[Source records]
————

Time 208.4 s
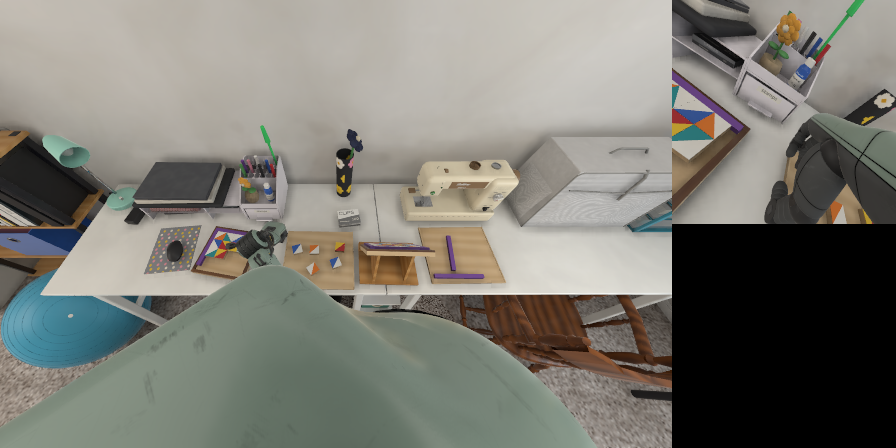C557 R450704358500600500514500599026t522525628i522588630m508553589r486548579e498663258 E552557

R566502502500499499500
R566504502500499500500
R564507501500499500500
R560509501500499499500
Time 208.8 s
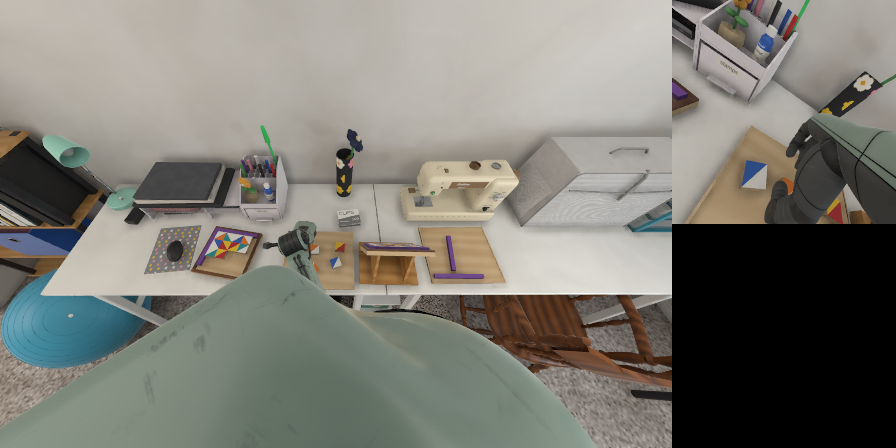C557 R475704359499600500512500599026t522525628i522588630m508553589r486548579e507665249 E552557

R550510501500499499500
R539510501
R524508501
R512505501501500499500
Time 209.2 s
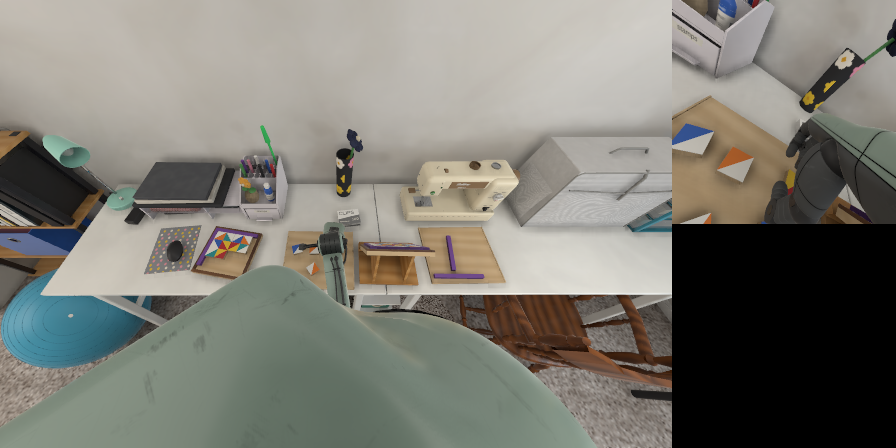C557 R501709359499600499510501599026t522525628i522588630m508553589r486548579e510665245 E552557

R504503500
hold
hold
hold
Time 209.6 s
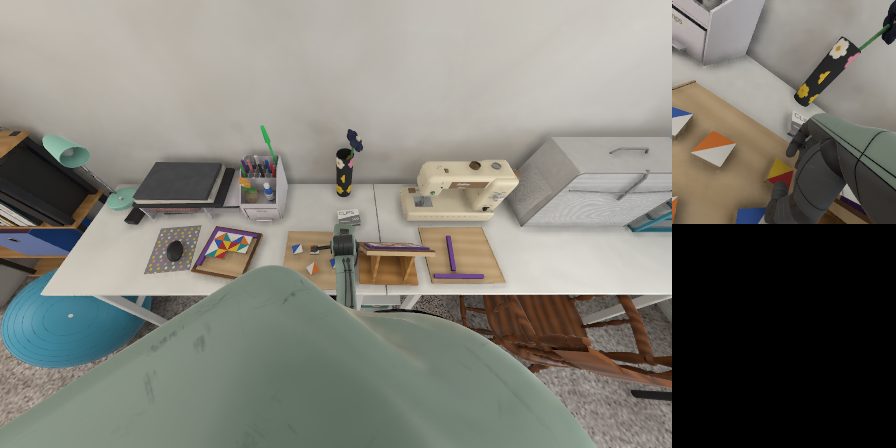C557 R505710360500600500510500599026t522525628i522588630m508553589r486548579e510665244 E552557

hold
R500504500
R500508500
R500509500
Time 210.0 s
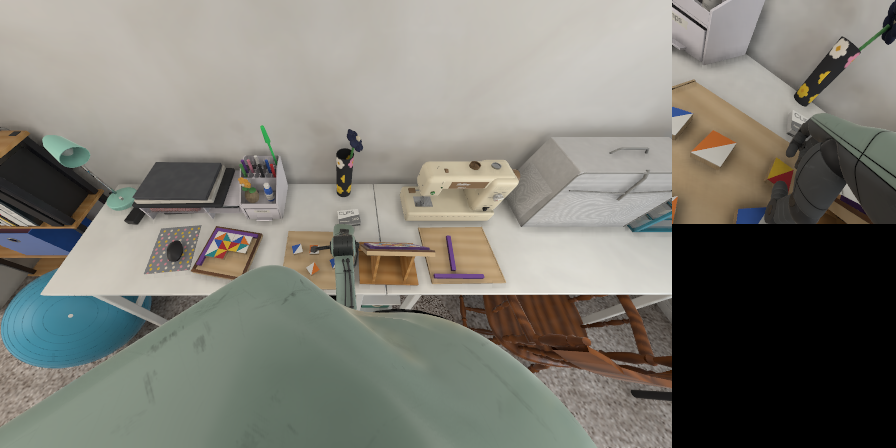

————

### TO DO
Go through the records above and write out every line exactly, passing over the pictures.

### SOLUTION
Time 208.4 s
C557 R450704358500600500514500599026t522525628i522588630m508553589r486548579e498663258 E552557

R566502502500499499500
R566504502500499500500
R564507501500499500500
R560509501500499499500
Time 208.8 s
C557 R475704359499600500512500599026t522525628i522588630m508553589r486548579e507665249 E552557

R550510501500499499500
R539510501
R524508501
R512505501501500499500
Time 209.2 s
C557 R501709359499600499510501599026t522525628i522588630m508553589r486548579e510665245 E552557

R504503500
hold
hold
hold
Time 209.6 s
C557 R505710360500600500510500599026t522525628i522588630m508553589r486548579e510665244 E552557

hold
R500504500
R500508500
R500509500
Time 210.0 s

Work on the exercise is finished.